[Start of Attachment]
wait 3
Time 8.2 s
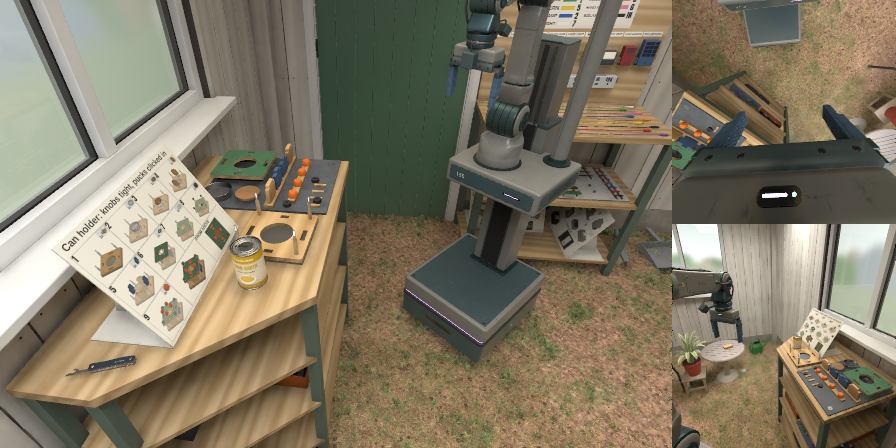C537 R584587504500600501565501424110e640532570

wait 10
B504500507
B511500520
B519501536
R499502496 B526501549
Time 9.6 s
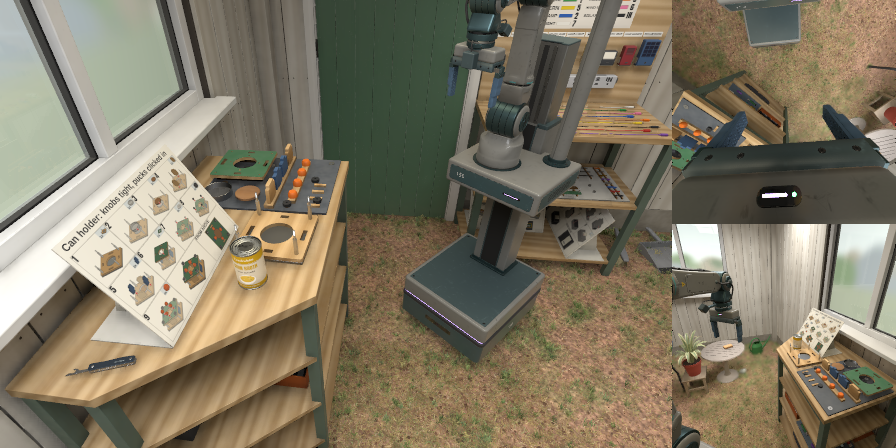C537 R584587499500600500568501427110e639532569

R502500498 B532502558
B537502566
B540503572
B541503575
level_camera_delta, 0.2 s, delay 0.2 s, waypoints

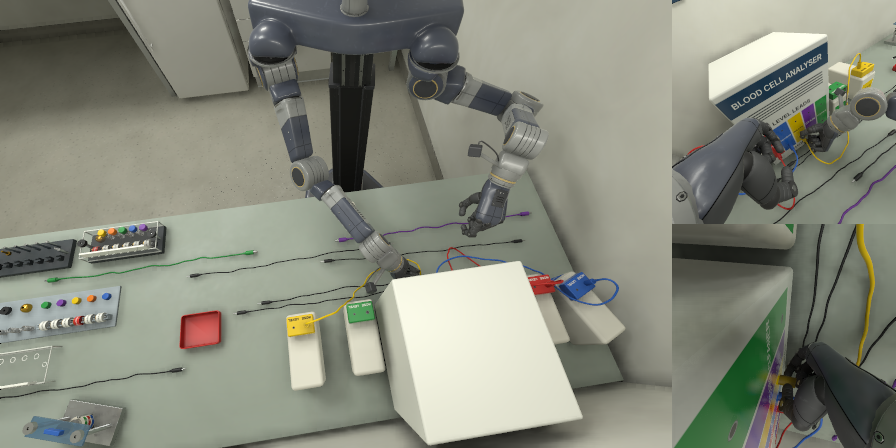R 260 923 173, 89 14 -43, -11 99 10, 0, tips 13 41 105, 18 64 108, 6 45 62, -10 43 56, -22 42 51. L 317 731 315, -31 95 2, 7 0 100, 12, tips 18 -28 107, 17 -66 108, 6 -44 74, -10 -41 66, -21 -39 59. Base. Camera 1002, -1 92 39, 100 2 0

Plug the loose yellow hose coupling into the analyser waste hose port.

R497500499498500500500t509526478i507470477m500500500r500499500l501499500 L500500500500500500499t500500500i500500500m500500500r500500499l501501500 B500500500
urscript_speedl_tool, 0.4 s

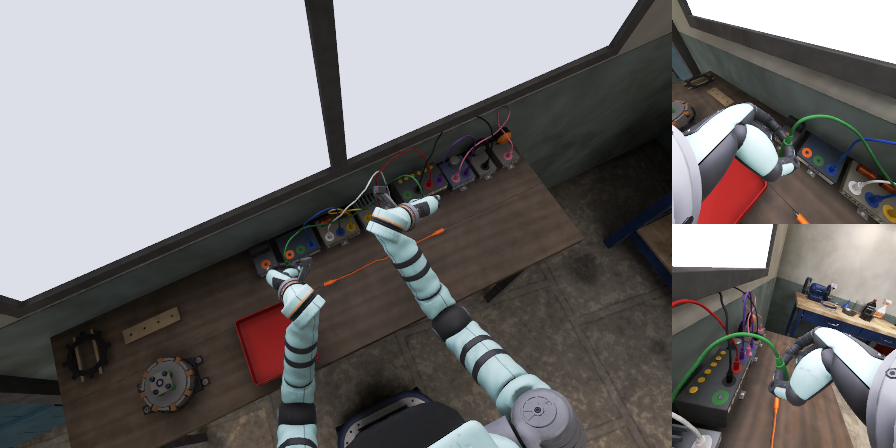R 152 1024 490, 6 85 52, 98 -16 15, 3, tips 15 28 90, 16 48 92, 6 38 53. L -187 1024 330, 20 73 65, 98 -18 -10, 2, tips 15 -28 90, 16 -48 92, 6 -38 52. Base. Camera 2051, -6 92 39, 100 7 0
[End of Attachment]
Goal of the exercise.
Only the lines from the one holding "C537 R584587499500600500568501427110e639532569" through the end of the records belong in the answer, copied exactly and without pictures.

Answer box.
C537 R584587499500600500568501427110e639532569

R502500498 B532502558
B537502566
B540503572
B541503575
level_camera_delta, 0.2 s, delay 0.2 s, waypoints

R 260 923 173, 89 14 -43, -11 99 10, 0, tips 13 41 105, 18 64 108, 6 45 62, -10 43 56, -22 42 51. L 317 731 315, -31 95 2, 7 0 100, 12, tips 18 -28 107, 17 -66 108, 6 -44 74, -10 -41 66, -21 -39 59. Base. Camera 1002, -1 92 39, 100 2 0

Plug the loose yellow hose coupling into the analyser waste hose port.

R497500499498500500500t509526478i507470477m500500500r500499500l501499500 L500500500500500500499t500500500i500500500m500500500r500500499l501501500 B500500500
urscript_speedl_tool, 0.4 s

R 152 1024 490, 6 85 52, 98 -16 15, 3, tips 15 28 90, 16 48 92, 6 38 53. L -187 1024 330, 20 73 65, 98 -18 -10, 2, tips 15 -28 90, 16 -48 92, 6 -38 52. Base. Camera 2051, -6 92 39, 100 7 0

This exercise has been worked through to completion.